= Wildcard (Java) =

Generic type parameter in Java which can be constrained

In the Java programming language, the wildcard ? is a special kind of type argument that controls the type safety of the use of generic (parameterized) types. It can be used in variable declarations and instantiations as well as in method definitions, but not in the definition of a generic type. This is a form of use-site variance annotation, in contrast with the definition-site variance annotations found in C# and Scala.

== Covariance for generic types ==

Unlike arrays (which are covariant in Java), different instantiations of a generic type are not compatible with each other, not even explicitly. For example, the declarations

Generic<Supertype> superGeneric;
Generic<Subtype> subGeneric;

will cause the compiler to report conversion errors for both castings (Generic<Subtype>)superGeneric and (Generic<Supertype>)subGeneric.

This incompatibility can be softened by the wildcard if ? is used as an actual type parameter. Generic<?> is a supertype of all parameterizarions of the generic type Generic. This allows objects of type Generic<Supertype> and Generic<Subtype> to be safely assigned to a variable or method parameter of type Generic<?>. Using Generic<? extends Supertype> allows the same, restricting compatibility to Supertype and its children. Another possibility is Generic<? super Subtype>, which also accepts both objects and restricts compatibility to Subtype and all its parents.

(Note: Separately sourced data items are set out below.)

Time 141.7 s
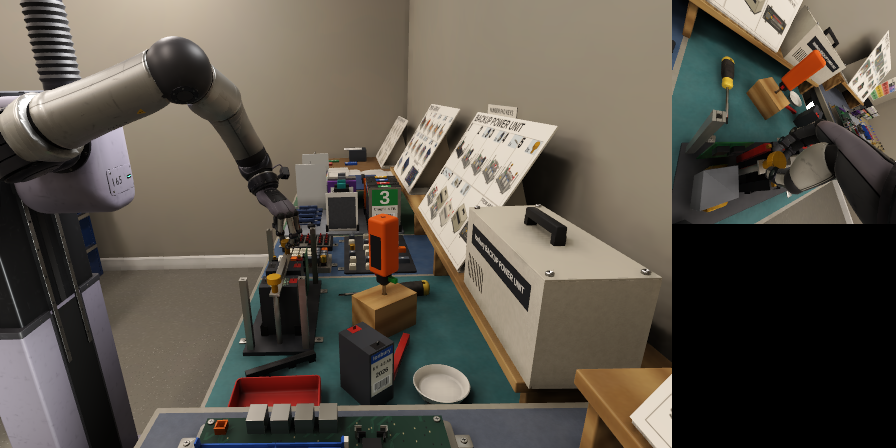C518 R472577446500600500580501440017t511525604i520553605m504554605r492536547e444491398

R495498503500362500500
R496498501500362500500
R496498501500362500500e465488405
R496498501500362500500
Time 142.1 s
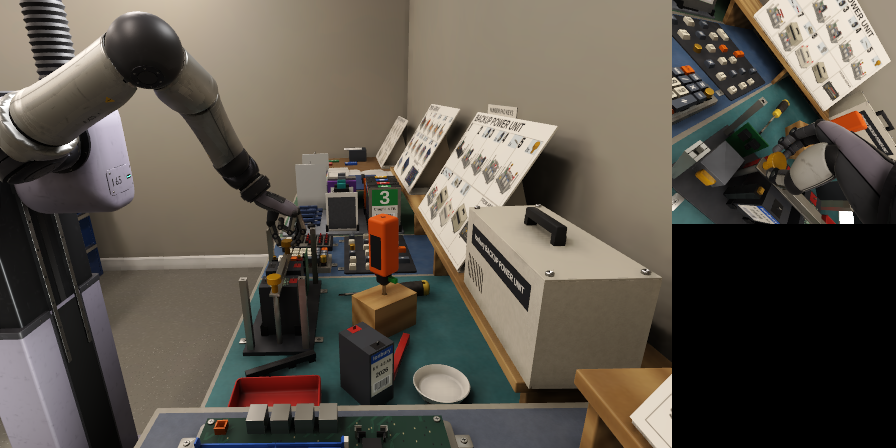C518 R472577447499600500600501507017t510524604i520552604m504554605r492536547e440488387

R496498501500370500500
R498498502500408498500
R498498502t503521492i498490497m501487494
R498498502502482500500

== Wildcard as parameter type ==

In the body of a generic unit, the (formal) type parameter is handled like its upper bound (expressed with extends; java.lang.Object if not constrained). If the return type of a method is the type parameter, the result (e.g. of type ?) can be referenced by a variable of the type of the upper bound (or java.lang.Object). In the other direction, the wildcard fits no other type, not even java.lang.Object: If ? has been applied as the formal type parameter of a method, no actual parameters can be passed to it. However, objects of the unknown type can be read from the generic object and assigned to a variable of a supertype of the upperbound.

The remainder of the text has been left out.